U.S. electric utilities are entering a five-year capital expenditure “super-cycle” as they build out transmission and generation networks to meet new demand from data centers, Morningstar DBRS said in a Monday research note.
“Investment in electricity infrastructure is projected to be $1.4 trillion from 2025 to 2030, double the amount invested in the prior 10 years,” the firm said. And based on data from the North American Electric Reliability Corp., Morningstar said many regions can expect load growth to increase from previously estimated 6.1% to around 11.6% over the next decade.
“The challenges posed by the rapid buildout of data centers are overlaid on existing concerns for most utilities, including decarbonization and guaranteeing the reliability of grid infrastructure while increasing the contribution of renewable power,” Morningstar said. “The projected surge in demand provides opportunities for utilities that must be counterbalanced with structural changes and regulatory support for utilities and rate payers.”
"We anticipate that regulated utilities with supportive regulatory commissions, solid credit ratings, and access to capital markets will deploy the needed capex to take advantage of the data center boom," Bukola Folashakin, Morningstar assistant vice president of corporate ratings, said in a statement. "We expect this capex investment in turn to make such utility locations attractive for more data center construction, potentially creating a cycle of increased revenue for as long as data centers remain economically viable."
Some states — Morningstar named California, Texas, and Louisiana — will see elevated risks of resource inadequacy next year that “in extreme conditions, could trigger electricity shortfalls,” according to the note.
Morningstar’s analysis mirror’s recent capital expenditure estimates from the Edison Electric Institute, which expects U.S electricity generation to grow “for the foreseeable future.” The group, which represents investor-owned utilities, said generation rose 3% in 2024 and generation investments as a share of the industry’s total capital expenditures have risen for four straight years.

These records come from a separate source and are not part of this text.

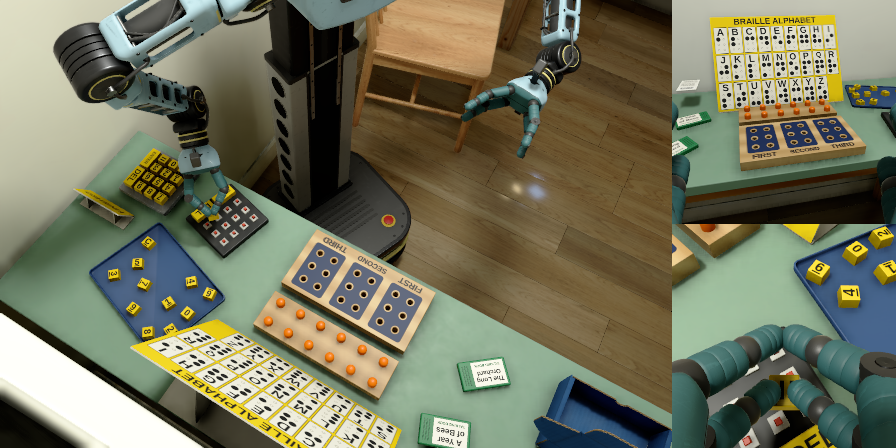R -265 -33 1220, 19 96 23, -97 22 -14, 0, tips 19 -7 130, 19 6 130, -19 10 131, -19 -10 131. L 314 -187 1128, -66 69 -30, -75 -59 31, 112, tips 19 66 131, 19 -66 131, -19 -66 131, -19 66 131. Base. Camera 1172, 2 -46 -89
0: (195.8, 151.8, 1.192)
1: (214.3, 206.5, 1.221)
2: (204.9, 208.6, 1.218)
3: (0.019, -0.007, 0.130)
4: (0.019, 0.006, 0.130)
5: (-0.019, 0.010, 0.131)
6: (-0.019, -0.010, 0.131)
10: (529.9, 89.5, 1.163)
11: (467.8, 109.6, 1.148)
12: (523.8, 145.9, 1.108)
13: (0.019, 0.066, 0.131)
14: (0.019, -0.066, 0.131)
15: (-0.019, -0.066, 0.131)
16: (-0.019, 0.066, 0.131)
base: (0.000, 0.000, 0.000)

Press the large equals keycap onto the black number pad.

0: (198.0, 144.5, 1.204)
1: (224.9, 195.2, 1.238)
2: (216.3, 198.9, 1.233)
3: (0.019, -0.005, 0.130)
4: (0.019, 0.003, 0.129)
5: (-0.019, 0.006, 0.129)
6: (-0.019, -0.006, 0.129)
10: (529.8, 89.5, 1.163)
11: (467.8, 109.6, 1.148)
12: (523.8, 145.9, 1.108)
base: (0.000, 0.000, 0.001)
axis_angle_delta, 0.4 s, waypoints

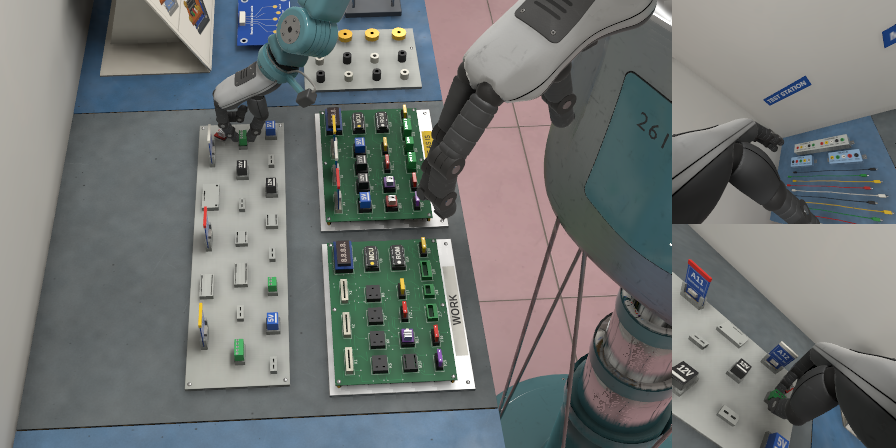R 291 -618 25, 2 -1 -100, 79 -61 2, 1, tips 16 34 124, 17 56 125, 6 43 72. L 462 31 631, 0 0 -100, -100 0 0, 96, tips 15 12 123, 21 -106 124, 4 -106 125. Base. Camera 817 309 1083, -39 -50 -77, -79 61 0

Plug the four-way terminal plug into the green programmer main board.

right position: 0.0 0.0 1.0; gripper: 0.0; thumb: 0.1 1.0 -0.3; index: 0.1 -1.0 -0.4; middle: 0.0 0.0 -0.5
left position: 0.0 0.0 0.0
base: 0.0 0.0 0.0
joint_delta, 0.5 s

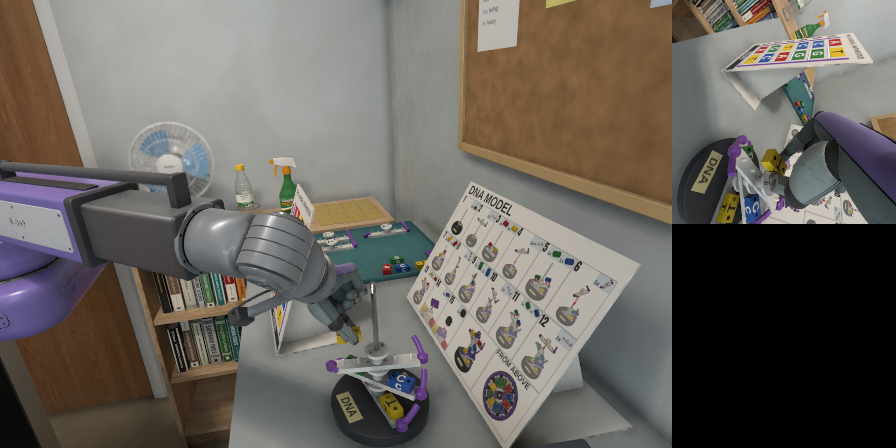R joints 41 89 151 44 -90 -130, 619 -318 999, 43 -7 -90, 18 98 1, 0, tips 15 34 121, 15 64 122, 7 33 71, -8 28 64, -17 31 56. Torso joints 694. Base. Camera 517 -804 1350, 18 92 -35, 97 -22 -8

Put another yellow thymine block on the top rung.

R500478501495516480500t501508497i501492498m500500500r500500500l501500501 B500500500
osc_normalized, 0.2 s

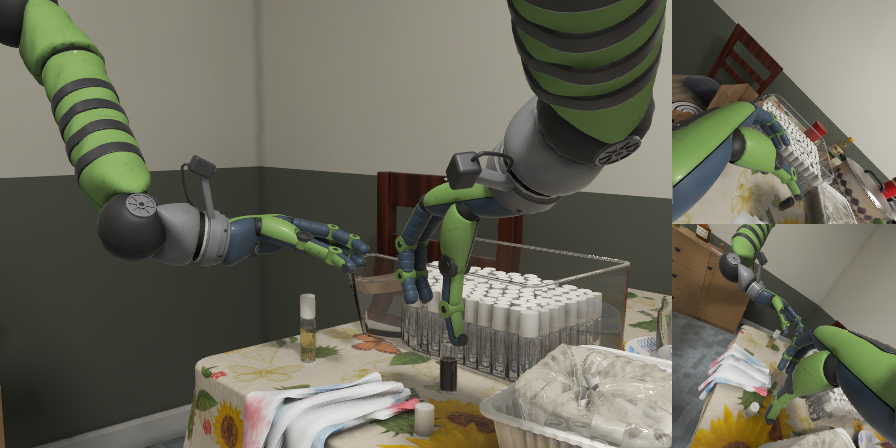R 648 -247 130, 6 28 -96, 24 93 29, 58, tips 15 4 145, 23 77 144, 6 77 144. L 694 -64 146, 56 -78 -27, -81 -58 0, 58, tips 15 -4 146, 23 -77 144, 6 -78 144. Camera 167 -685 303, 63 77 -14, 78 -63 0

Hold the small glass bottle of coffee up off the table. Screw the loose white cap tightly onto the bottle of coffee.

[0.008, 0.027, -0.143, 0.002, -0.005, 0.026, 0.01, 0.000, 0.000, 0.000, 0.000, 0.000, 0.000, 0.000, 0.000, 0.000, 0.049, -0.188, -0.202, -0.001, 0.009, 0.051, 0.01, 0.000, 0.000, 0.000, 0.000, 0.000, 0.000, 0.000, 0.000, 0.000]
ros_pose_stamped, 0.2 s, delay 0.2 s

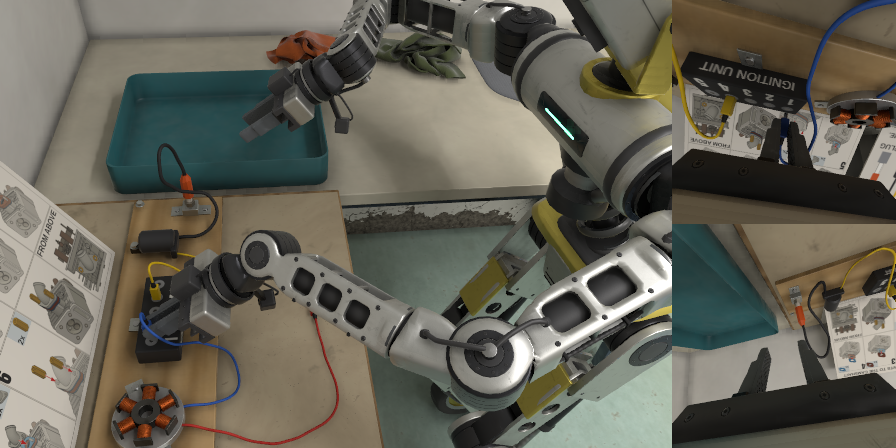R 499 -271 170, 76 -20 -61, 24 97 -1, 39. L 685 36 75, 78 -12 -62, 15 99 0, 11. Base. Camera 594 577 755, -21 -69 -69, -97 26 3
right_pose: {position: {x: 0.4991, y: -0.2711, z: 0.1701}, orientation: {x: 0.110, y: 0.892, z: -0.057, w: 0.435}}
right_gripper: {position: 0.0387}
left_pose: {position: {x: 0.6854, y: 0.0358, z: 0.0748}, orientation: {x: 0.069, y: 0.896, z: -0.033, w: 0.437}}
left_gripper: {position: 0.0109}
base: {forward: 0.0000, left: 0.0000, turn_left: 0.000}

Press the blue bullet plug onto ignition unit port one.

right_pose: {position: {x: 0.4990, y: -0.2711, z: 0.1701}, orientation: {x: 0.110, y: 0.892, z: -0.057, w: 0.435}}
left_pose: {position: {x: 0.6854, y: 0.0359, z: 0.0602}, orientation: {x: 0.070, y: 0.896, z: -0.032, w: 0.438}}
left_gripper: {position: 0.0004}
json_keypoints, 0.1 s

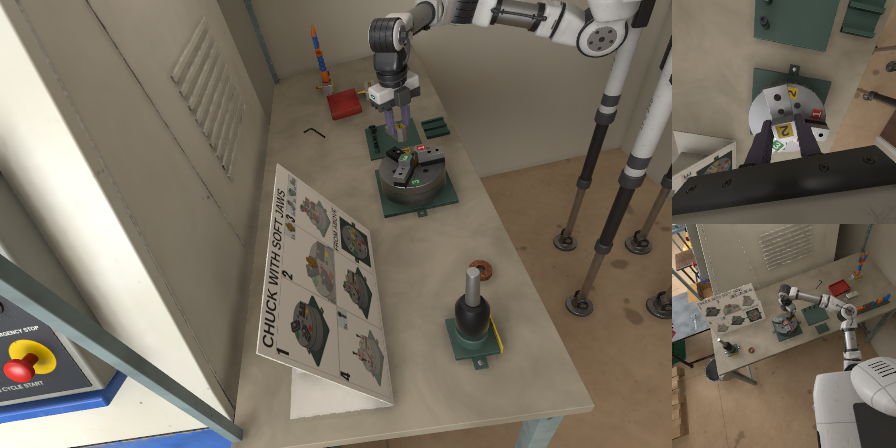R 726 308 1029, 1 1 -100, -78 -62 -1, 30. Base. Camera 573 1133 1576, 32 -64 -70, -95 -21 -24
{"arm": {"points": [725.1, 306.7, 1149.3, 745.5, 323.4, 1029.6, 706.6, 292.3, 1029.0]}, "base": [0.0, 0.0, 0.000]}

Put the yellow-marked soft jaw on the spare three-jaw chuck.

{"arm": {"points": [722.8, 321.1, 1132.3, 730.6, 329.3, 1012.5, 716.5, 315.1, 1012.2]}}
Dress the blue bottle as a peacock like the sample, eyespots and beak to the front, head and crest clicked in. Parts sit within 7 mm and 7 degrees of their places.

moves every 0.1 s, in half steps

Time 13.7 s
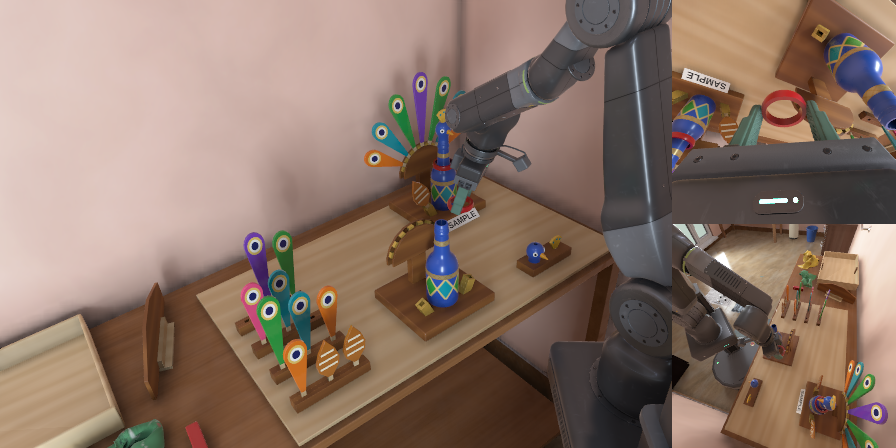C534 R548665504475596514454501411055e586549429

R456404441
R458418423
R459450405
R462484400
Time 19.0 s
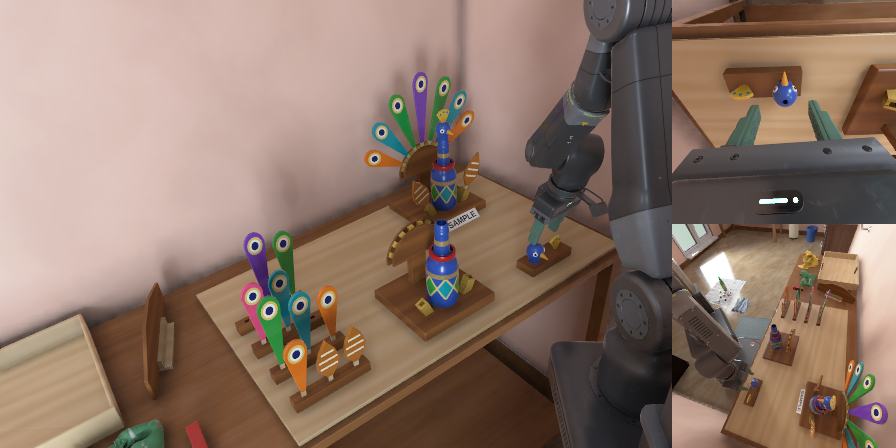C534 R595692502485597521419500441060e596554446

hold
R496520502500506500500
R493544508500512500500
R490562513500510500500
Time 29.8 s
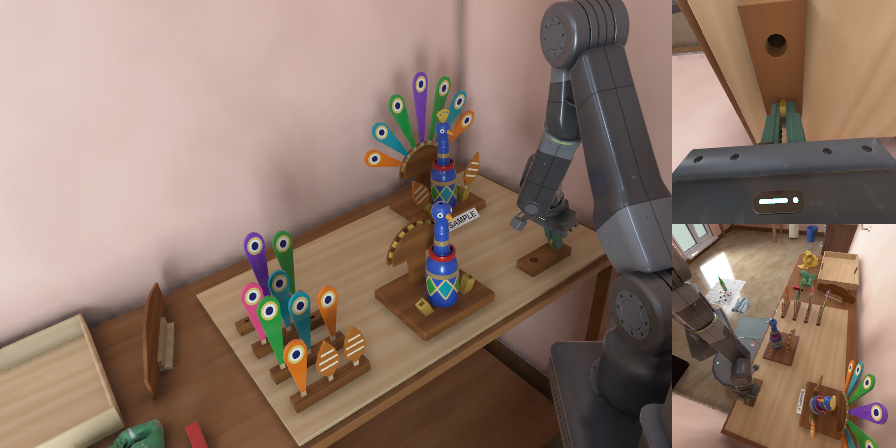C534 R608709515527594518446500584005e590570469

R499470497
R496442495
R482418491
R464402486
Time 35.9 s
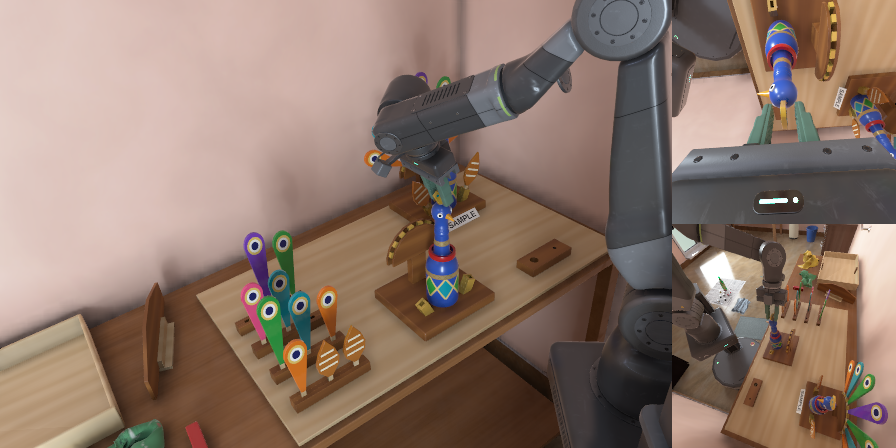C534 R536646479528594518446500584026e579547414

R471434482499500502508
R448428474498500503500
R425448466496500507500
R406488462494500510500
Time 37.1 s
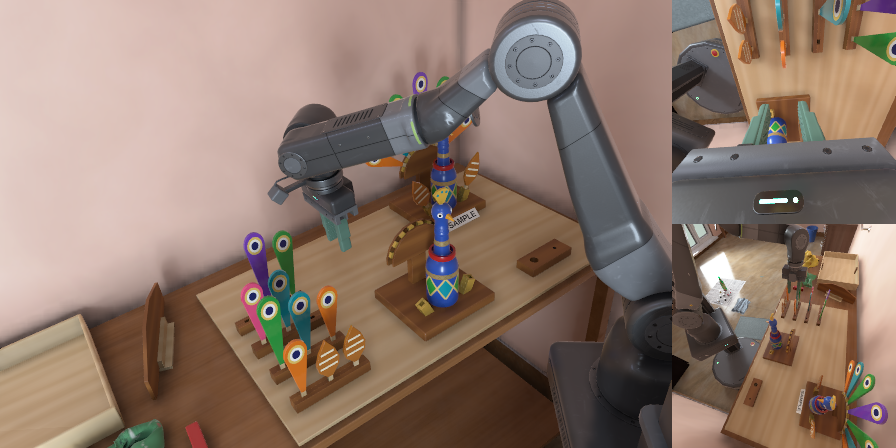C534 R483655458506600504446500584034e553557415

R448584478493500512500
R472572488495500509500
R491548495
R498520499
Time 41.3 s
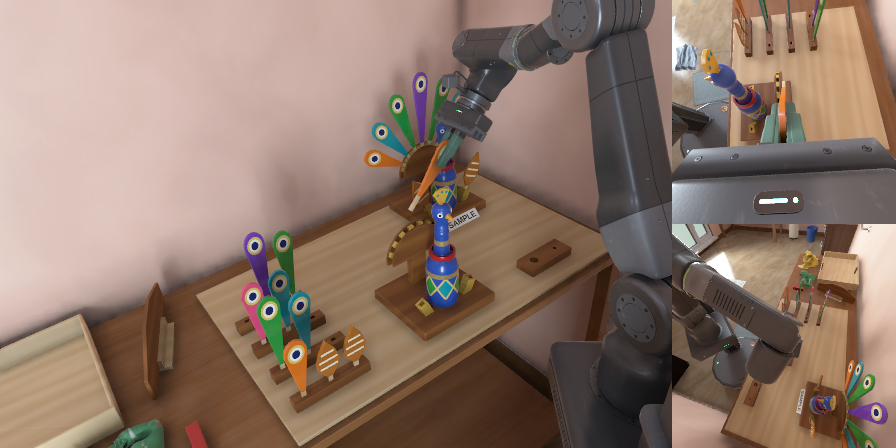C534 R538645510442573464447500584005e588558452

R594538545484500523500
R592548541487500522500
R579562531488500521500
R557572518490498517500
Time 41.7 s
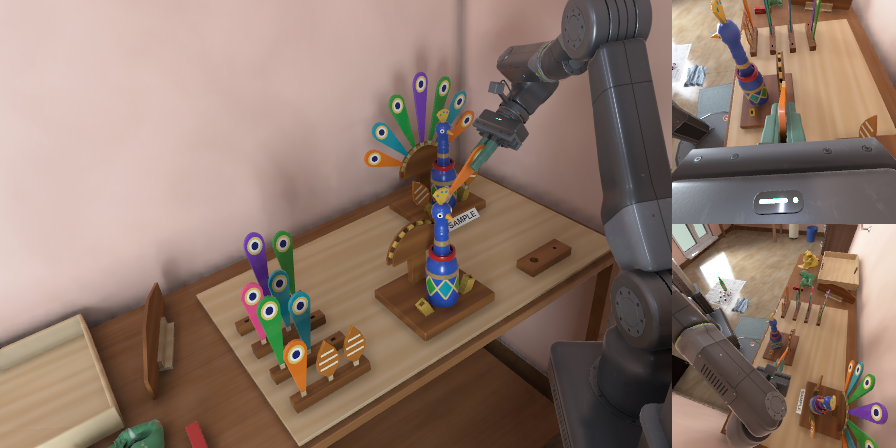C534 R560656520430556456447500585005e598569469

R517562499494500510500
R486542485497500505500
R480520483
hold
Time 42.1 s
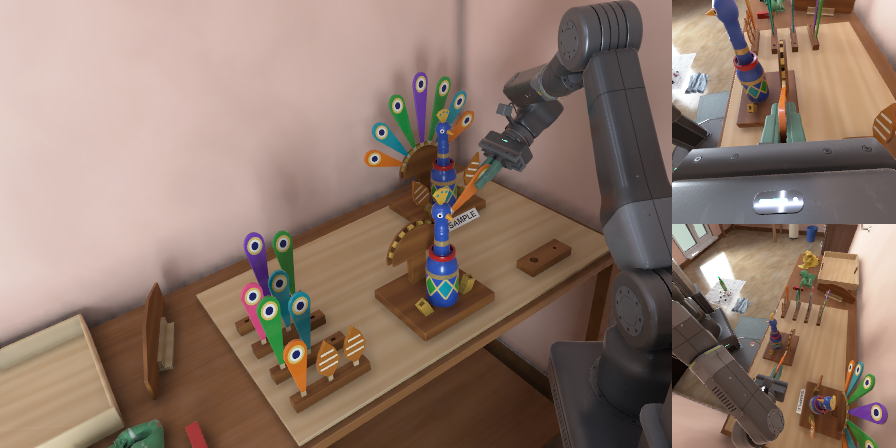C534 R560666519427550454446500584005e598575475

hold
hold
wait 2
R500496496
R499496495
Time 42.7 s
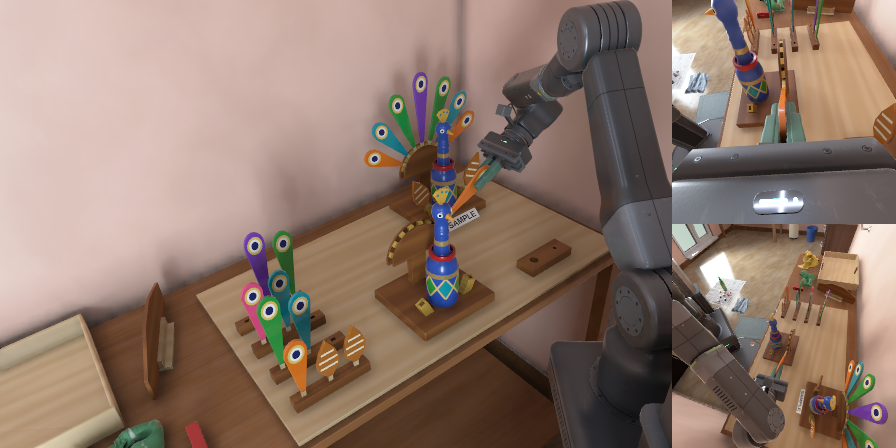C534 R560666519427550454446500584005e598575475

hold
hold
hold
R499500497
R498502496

The rapid rise in electricity demand, following decades of stagnation, will challenge utilities in a few ways, according to Morningstar.
Uncertainty around needed data center capacity “makes it challenging for utilities to accurately forecast future power demand and the required investment,” according to the report. And those data centers bring demand surges that are driving “higher tolls for other customer segments,” which “will be exacerbated as more data centers become operational.”
Meeting the demand requires massive utility investment but “traditional funding sources are inadequate to meet future investment needs,” Morningstar said. “Utilities are increasingly looking to private capital to fill funding gaps,” while increased ratepayer-funded investments lead to regulatory lag.